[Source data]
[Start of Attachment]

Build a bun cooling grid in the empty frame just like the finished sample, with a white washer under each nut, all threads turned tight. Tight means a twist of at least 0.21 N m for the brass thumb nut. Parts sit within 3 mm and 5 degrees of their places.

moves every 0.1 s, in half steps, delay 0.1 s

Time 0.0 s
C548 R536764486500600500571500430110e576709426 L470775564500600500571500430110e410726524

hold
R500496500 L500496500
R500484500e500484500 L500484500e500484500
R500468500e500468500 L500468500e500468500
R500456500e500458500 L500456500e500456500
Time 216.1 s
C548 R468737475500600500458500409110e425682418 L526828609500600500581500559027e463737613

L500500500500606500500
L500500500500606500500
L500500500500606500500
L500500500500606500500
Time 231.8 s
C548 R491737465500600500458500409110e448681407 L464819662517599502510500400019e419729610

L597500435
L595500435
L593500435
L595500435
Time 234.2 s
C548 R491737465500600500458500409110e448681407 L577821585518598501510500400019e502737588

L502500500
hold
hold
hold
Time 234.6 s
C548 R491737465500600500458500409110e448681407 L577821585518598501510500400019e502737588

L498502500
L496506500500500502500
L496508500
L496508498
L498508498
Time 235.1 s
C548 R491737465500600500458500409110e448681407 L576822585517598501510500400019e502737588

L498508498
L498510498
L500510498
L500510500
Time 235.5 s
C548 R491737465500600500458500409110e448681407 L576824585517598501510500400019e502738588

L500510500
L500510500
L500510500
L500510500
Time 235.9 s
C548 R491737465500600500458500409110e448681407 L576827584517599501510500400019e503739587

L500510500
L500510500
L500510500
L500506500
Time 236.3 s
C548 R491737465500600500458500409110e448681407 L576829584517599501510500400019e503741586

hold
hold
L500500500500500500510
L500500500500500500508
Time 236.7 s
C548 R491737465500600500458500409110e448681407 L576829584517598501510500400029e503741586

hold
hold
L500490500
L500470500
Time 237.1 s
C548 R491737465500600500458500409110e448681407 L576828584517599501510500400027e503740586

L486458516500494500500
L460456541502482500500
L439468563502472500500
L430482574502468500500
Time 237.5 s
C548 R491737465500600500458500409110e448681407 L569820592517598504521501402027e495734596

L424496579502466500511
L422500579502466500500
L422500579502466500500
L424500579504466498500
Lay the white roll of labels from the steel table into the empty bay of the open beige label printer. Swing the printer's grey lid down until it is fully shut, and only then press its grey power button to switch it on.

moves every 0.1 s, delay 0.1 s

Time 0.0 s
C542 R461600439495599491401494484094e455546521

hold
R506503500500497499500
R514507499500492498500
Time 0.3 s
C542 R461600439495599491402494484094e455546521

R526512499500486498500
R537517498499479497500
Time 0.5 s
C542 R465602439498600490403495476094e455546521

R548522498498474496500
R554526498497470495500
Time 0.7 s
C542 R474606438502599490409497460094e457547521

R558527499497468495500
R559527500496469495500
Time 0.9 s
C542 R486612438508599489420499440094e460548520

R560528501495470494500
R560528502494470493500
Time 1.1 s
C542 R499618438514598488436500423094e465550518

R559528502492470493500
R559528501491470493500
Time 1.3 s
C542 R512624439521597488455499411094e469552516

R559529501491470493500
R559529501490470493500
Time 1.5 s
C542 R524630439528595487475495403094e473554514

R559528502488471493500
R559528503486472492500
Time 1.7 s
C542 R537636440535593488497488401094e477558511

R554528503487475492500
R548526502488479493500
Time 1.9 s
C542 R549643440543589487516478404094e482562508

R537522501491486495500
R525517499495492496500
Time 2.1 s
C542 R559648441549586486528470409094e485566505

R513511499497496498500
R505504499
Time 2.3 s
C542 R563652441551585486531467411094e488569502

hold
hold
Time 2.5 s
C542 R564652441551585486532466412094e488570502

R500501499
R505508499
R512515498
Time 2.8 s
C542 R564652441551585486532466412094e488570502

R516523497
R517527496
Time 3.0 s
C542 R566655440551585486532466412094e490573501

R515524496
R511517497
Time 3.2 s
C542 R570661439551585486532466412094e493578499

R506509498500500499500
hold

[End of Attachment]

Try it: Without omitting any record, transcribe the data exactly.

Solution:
Build a bun cooling grid in the empty frame just like the finished sample, with a white washer under each nut, all threads turned tight. Tight means a twist of at least 0.21 N m for the brass thumb nut. Parts sit within 3 mm and 5 degrees of their places.

moves every 0.1 s, in half steps, delay 0.1 s

Time 0.0 s
C548 R536764486500600500571500430110e576709426 L470775564500600500571500430110e410726524

hold
R500496500 L500496500
R500484500e500484500 L500484500e500484500
R500468500e500468500 L500468500e500468500
R500456500e500458500 L500456500e500456500
Time 216.1 s
C548 R468737475500600500458500409110e425682418 L526828609500600500581500559027e463737613

L500500500500606500500
L500500500500606500500
L500500500500606500500
L500500500500606500500
Time 231.8 s
C548 R491737465500600500458500409110e448681407 L464819662517599502510500400019e419729610

L597500435
L595500435
L593500435
L595500435
Time 234.2 s
C548 R491737465500600500458500409110e448681407 L577821585518598501510500400019e502737588

L502500500
hold
hold
hold
Time 234.6 s
C548 R491737465500600500458500409110e448681407 L577821585518598501510500400019e502737588

L498502500
L496506500500500502500
L496508500
L496508498
L498508498
Time 235.1 s
C548 R491737465500600500458500409110e448681407 L576822585517598501510500400019e502737588

L498508498
L498510498
L500510498
L500510500
Time 235.5 s
C548 R491737465500600500458500409110e448681407 L576824585517598501510500400019e502738588

L500510500
L500510500
L500510500
L500510500
Time 235.9 s
C548 R491737465500600500458500409110e448681407 L576827584517599501510500400019e503739587

L500510500
L500510500
L500510500
L500506500
Time 236.3 s
C548 R491737465500600500458500409110e448681407 L576829584517599501510500400019e503741586

hold
hold
L500500500500500500510
L500500500500500500508
Time 236.7 s
C548 R491737465500600500458500409110e448681407 L576829584517598501510500400029e503741586

hold
hold
L500490500
L500470500
Time 237.1 s
C548 R491737465500600500458500409110e448681407 L576828584517599501510500400027e503740586

L486458516500494500500
L460456541502482500500
L439468563502472500500
L430482574502468500500
Time 237.5 s
C548 R491737465500600500458500409110e448681407 L569820592517598504521501402027e495734596

L424496579502466500511
L422500579502466500500
L422500579502466500500
L424500579504466498500
Lay the white roll of labels from the steel table into the empty bay of the open beige label printer. Swing the printer's grey lid down until it is fully shut, and only then press its grey power button to switch it on.

moves every 0.1 s, delay 0.1 s

Time 0.0 s
C542 R461600439495599491401494484094e455546521

hold
R506503500500497499500
R514507499500492498500
Time 0.3 s
C542 R461600439495599491402494484094e455546521

R526512499500486498500
R537517498499479497500
Time 0.5 s
C542 R465602439498600490403495476094e455546521

R548522498498474496500
R554526498497470495500
Time 0.7 s
C542 R474606438502599490409497460094e457547521

R558527499497468495500
R559527500496469495500
Time 0.9 s
C542 R486612438508599489420499440094e460548520

R560528501495470494500
R560528502494470493500
Time 1.1 s
C542 R499618438514598488436500423094e465550518

R559528502492470493500
R559528501491470493500
Time 1.3 s
C542 R512624439521597488455499411094e469552516

R559529501491470493500
R559529501490470493500
Time 1.5 s
C542 R524630439528595487475495403094e473554514

R559528502488471493500
R559528503486472492500
Time 1.7 s
C542 R537636440535593488497488401094e477558511

R554528503487475492500
R548526502488479493500
Time 1.9 s
C542 R549643440543589487516478404094e482562508

R537522501491486495500
R525517499495492496500
Time 2.1 s
C542 R559648441549586486528470409094e485566505

R513511499497496498500
R505504499
Time 2.3 s
C542 R563652441551585486531467411094e488569502

hold
hold
Time 2.5 s
C542 R564652441551585486532466412094e488570502

R500501499
R505508499
R512515498
Time 2.8 s
C542 R564652441551585486532466412094e488570502

R516523497
R517527496
Time 3.0 s
C542 R566655440551585486532466412094e490573501

R515524496
R511517497
Time 3.2 s
C542 R570661439551585486532466412094e493578499

R506509498500500499500
hold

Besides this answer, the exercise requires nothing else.